Uterine fibroids are non-cancerous growths that develop from the muscle tissue of the uterus. These growths are common, affecting a large percentage of women during their reproductive years. For many, however, fibroids are a source of pelvic discomfort and pain. This pain is not monolithic; it arises from several distinct biological and mechanical processes, which depend heavily on the growth’s characteristics.
How Fibroid Location Determines Symptoms
The specific symptoms experienced are often determined by where the fibroid is situated within the uterine structure. Subserosal fibroids grow on the outside wall of the uterus, often protruding into the pelvic cavity, making them most likely to cause pressure symptoms on neighboring organs.
Intramural fibroids are embedded within the muscular wall of the uterus, known as the myometrium, and are the most commonly diagnosed type. These growths can distort the uterus’s overall shape and size, which influences both pressure and menstrual pain. Submucosal fibroids, though the least common, form just beneath the lining of the uterine cavity. Even small submucosal fibroids can cause the most significant symptoms related to bleeding and cramping.
Pain Caused by Physical Mass and Pressure
Chronic, persistent pain is often a direct result of the fibroid’s physical size and weight, a phenomenon known as mass effect. As fibroids grow larger, they occupy increasing space within the confined pelvic and abdominal cavities. This leads to a constant feeling of heaviness, fullness, or a dull ache in the lower abdomen.
Fibroids, particularly subserosal ones, can exert pressure on adjacent structures outside the uterus. A fibroid growing toward the front of the body can compress the bladder, causing a frequent and urgent need to urinate or difficulty fully emptying the bladder. Conversely, a fibroid pressing toward the back of the pelvis can constrict the rectum or parts of the bowel, leading to chronic constipation or a feeling of rectal fullness.
Fibroids growing on the posterior wall of the uterus can impinge upon sensitive pelvic nerves. When a large fibroid presses on the sciatic nerve or its roots, it results in referred pain that is often described as chronic lower back or leg pain. This sciatica-like symptom involves shooting or tingling sensations down the leg. This mechanical compression is a source of chronic discomfort, distinct from the sharp, cyclic pain associated with menstruation or tissue death.

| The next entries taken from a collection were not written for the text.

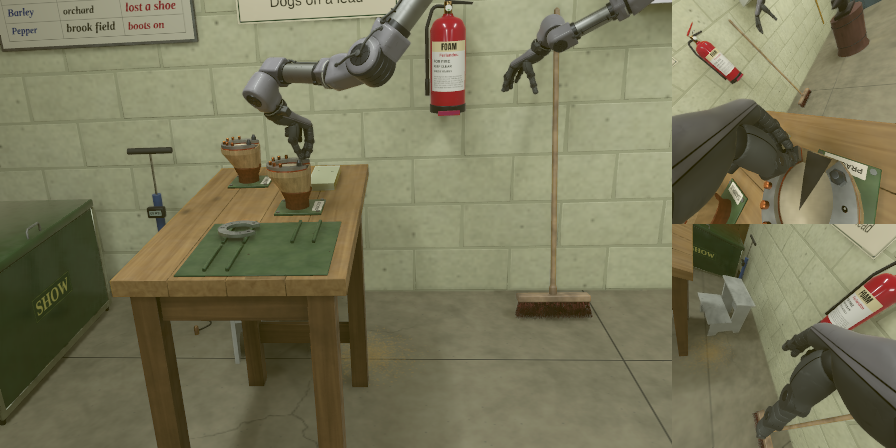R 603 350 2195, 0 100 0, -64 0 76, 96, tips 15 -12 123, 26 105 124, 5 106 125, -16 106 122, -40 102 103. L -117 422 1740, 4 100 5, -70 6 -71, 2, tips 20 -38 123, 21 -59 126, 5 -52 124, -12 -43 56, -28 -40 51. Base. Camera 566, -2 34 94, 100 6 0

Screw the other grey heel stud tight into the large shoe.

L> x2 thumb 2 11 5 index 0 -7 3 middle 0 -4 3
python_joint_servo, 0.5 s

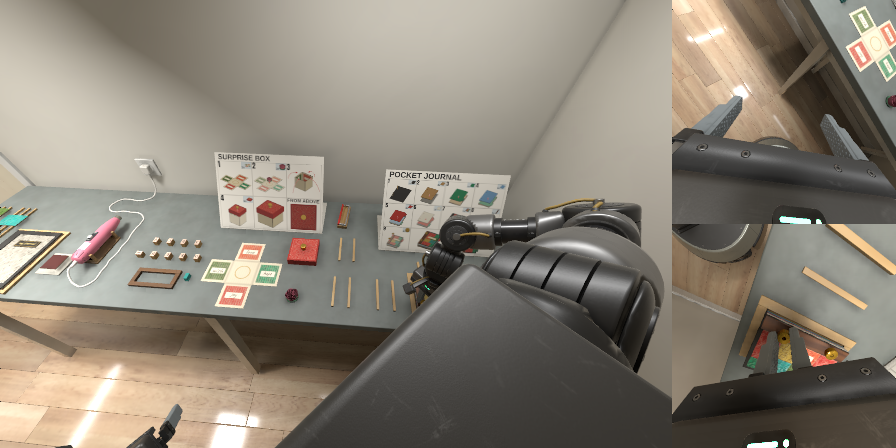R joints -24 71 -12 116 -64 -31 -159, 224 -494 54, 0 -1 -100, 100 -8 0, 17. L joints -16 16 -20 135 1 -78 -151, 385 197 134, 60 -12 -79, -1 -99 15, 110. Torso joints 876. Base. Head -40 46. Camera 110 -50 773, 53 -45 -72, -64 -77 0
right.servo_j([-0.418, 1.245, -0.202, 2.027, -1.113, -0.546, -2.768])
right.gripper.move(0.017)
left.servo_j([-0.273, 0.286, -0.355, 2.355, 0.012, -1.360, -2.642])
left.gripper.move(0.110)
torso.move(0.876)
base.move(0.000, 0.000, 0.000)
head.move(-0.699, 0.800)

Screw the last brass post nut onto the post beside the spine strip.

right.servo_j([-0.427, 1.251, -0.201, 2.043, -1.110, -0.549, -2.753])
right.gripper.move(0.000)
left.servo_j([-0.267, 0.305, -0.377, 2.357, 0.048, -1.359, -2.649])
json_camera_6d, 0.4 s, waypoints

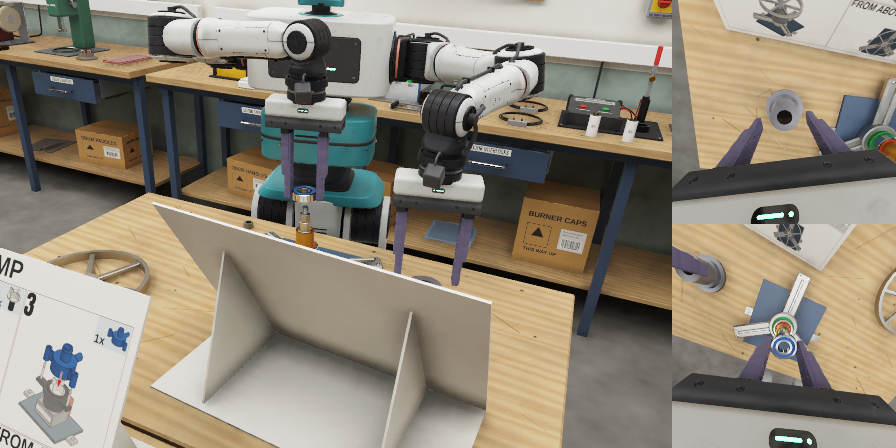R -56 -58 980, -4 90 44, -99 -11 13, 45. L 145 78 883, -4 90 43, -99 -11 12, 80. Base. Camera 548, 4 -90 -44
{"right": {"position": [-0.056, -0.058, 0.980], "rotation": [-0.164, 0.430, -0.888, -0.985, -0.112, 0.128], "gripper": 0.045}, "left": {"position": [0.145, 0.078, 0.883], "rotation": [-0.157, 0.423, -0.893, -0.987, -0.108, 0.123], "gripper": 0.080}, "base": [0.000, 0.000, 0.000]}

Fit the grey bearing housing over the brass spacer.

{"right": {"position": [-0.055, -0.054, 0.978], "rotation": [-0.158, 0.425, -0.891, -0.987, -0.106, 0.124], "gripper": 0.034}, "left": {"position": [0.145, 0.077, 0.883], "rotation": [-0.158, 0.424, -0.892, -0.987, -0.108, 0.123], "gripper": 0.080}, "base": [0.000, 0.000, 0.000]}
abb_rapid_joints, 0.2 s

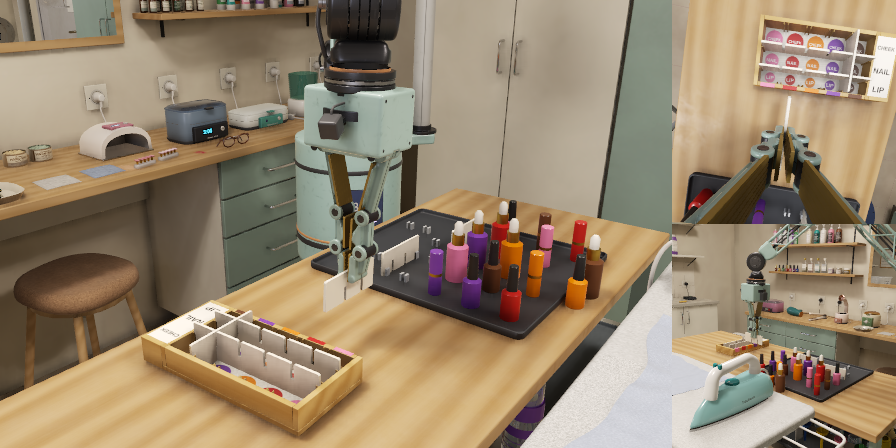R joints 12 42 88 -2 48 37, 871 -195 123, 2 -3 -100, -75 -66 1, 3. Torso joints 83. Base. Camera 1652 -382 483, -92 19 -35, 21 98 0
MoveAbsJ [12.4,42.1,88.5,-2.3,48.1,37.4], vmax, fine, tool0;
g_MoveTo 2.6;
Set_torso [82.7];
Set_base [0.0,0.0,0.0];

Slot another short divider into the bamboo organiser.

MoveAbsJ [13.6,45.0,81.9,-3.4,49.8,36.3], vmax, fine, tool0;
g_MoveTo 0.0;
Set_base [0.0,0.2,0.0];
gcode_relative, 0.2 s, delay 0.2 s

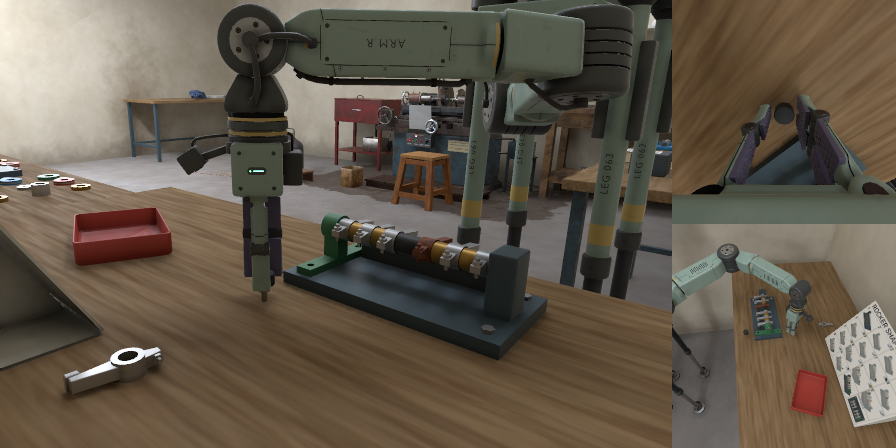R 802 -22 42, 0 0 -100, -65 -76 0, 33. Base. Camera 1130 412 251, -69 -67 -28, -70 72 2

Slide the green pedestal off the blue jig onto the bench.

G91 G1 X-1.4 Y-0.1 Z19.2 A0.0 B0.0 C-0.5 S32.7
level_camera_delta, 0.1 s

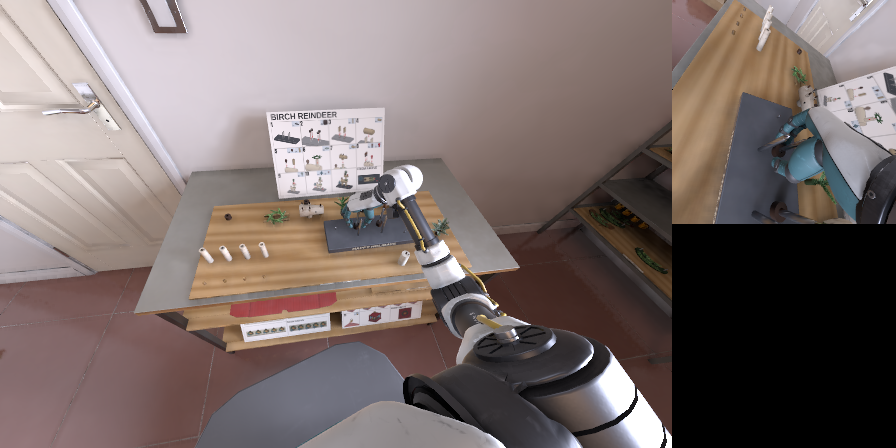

Acute Pain from Tissue Degeneration
Acute pain occurs when a fibroid outgrows its limited blood supply, leading to acute symptoms. Rapid growth can cause the demand to exceed the supply, resulting in localized ischemia. The resulting process is called degeneration, where the fibroid tissue begins to die, often triggering intense, sudden pain.
One specific type, known as red degeneration, involves bleeding into the fibroid tissue itself and is often accompanied by an intense inflammatory response. The dying cells release chemical mediators that cause severe, localized pain. This degenerative pain is typically self-limiting, often resolving over a period of a few weeks once the tissue death stabilizes.
Another cause of acute pain involves pedunculated fibroids, which are attached to the uterus by a narrow stalk. If this stalk twists, a condition known as torsion, the blood supply to the fibroid is immediately cut off entirely. This twisting causes sudden, extremely sharp pain and is a medical emergency requiring prompt attention.
The Connection to Severe Menstrual Pain
Fibroids can increase the severity of menstrual pain, or dysmenorrhea, primarily through their effect on the uterine lining and muscle activity. Submucosal fibroids, in particular, can distort the uterine cavity, leading to a larger surface area of the uterine lining to shed each cycle. This often results in menorrhagia, which is abnormally heavy and prolonged menstrual bleeding.
To expel the excessive blood and tissue, the muscular wall of the uterus must contract more forcefully and frequently than normal. The uterus essentially attempts to push out the fibroid along with the uterine lining, which creates intensified cramping and pain during menstruation. This forceful muscular action is chemically mediated by an increased release of prostaglandins, powerful hormone-like compounds that stimulate painful uterine contractions.